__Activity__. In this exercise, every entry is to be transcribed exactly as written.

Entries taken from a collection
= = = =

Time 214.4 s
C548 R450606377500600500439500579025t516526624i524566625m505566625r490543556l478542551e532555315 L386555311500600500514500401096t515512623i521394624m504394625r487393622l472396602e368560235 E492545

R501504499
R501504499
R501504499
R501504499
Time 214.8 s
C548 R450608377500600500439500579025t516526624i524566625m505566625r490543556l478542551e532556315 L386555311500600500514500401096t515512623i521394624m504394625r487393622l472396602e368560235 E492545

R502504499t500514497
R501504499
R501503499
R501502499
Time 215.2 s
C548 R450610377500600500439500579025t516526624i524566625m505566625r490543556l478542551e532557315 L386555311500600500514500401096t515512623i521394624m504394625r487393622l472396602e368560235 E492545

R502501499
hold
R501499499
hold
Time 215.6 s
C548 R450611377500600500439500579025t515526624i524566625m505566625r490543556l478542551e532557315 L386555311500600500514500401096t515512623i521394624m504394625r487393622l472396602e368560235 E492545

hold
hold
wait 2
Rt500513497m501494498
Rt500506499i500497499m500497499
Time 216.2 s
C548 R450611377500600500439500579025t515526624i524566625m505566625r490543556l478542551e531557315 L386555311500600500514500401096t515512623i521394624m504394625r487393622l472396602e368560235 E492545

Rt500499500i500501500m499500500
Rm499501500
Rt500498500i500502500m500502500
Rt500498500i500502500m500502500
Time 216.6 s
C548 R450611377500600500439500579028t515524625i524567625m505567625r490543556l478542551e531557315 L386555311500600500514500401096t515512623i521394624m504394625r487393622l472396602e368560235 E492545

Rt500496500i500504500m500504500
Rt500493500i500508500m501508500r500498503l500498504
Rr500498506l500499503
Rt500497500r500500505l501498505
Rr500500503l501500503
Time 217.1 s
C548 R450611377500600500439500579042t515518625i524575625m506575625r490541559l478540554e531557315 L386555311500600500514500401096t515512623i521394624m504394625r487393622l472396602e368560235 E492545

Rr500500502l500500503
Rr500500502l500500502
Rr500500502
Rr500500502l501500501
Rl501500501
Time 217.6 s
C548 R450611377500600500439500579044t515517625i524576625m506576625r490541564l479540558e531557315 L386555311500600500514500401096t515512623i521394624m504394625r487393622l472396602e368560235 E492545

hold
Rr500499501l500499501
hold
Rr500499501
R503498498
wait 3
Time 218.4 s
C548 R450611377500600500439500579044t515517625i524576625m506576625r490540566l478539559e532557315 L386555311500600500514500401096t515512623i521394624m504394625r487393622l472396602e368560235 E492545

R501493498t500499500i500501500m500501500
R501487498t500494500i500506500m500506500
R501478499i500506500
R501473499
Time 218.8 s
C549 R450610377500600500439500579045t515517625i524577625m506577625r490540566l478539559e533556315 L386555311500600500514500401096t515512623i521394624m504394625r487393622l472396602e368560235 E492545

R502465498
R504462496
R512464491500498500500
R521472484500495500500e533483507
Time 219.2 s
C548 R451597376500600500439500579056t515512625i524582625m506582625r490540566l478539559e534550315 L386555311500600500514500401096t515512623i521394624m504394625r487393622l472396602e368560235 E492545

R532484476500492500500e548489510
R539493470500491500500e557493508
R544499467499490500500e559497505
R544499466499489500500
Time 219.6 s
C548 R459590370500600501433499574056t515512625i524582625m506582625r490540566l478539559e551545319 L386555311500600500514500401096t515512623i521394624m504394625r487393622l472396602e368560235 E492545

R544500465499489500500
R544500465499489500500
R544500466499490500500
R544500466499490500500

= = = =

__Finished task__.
Time 214.4 s
C548 R450606377500600500439500579025t516526624i524566625m505566625r490543556l478542551e532555315 L386555311500600500514500401096t515512623i521394624m504394625r487393622l472396602e368560235 E492545

R501504499
R501504499
R501504499
R501504499
Time 214.8 s
C548 R450608377500600500439500579025t516526624i524566625m505566625r490543556l478542551e532556315 L386555311500600500514500401096t515512623i521394624m504394625r487393622l472396602e368560235 E492545

R502504499t500514497
R501504499
R501503499
R501502499
Time 215.2 s
C548 R450610377500600500439500579025t516526624i524566625m505566625r490543556l478542551e532557315 L386555311500600500514500401096t515512623i521394624m504394625r487393622l472396602e368560235 E492545

R502501499
hold
R501499499
hold
Time 215.6 s
C548 R450611377500600500439500579025t515526624i524566625m505566625r490543556l478542551e532557315 L386555311500600500514500401096t515512623i521394624m504394625r487393622l472396602e368560235 E492545

hold
hold
wait 2
Rt500513497m501494498
Rt500506499i500497499m500497499
Time 216.2 s
C548 R450611377500600500439500579025t515526624i524566625m505566625r490543556l478542551e531557315 L386555311500600500514500401096t515512623i521394624m504394625r487393622l472396602e368560235 E492545

Rt500499500i500501500m499500500
Rm499501500
Rt500498500i500502500m500502500
Rt500498500i500502500m500502500
Time 216.6 s
C548 R450611377500600500439500579028t515524625i524567625m505567625r490543556l478542551e531557315 L386555311500600500514500401096t515512623i521394624m504394625r487393622l472396602e368560235 E492545

Rt500496500i500504500m500504500
Rt500493500i500508500m501508500r500498503l500498504
Rr500498506l500499503
Rt500497500r500500505l501498505
Rr500500503l501500503
Time 217.1 s
C548 R450611377500600500439500579042t515518625i524575625m506575625r490541559l478540554e531557315 L386555311500600500514500401096t515512623i521394624m504394625r487393622l472396602e368560235 E492545

Rr500500502l500500503
Rr500500502l500500502
Rr500500502
Rr500500502l501500501
Rl501500501
Time 217.6 s
C548 R450611377500600500439500579044t515517625i524576625m506576625r490541564l479540558e531557315 L386555311500600500514500401096t515512623i521394624m504394625r487393622l472396602e368560235 E492545

hold
Rr500499501l500499501
hold
Rr500499501
R503498498
wait 3
Time 218.4 s
C548 R450611377500600500439500579044t515517625i524576625m506576625r490540566l478539559e532557315 L386555311500600500514500401096t515512623i521394624m504394625r487393622l472396602e368560235 E492545

R501493498t500499500i500501500m500501500
R501487498t500494500i500506500m500506500
R501478499i500506500
R501473499
Time 218.8 s
C549 R450610377500600500439500579045t515517625i524577625m506577625r490540566l478539559e533556315 L386555311500600500514500401096t515512623i521394624m504394625r487393622l472396602e368560235 E492545

R502465498
R504462496
R512464491500498500500
R521472484500495500500e533483507
Time 219.2 s
C548 R451597376500600500439500579056t515512625i524582625m506582625r490540566l478539559e534550315 L386555311500600500514500401096t515512623i521394624m504394625r487393622l472396602e368560235 E492545

R532484476500492500500e548489510
R539493470500491500500e557493508
R544499467499490500500e559497505
R544499466499489500500
Time 219.6 s
C548 R459590370500600501433499574056t515512625i524582625m506582625r490540566l478539559e551545319 L386555311500600500514500401096t515512623i521394624m504394625r487393622l472396602e368560235 E492545

R544500465499489500500
R544500465499489500500
R544500466499490500500
R544500466499490500500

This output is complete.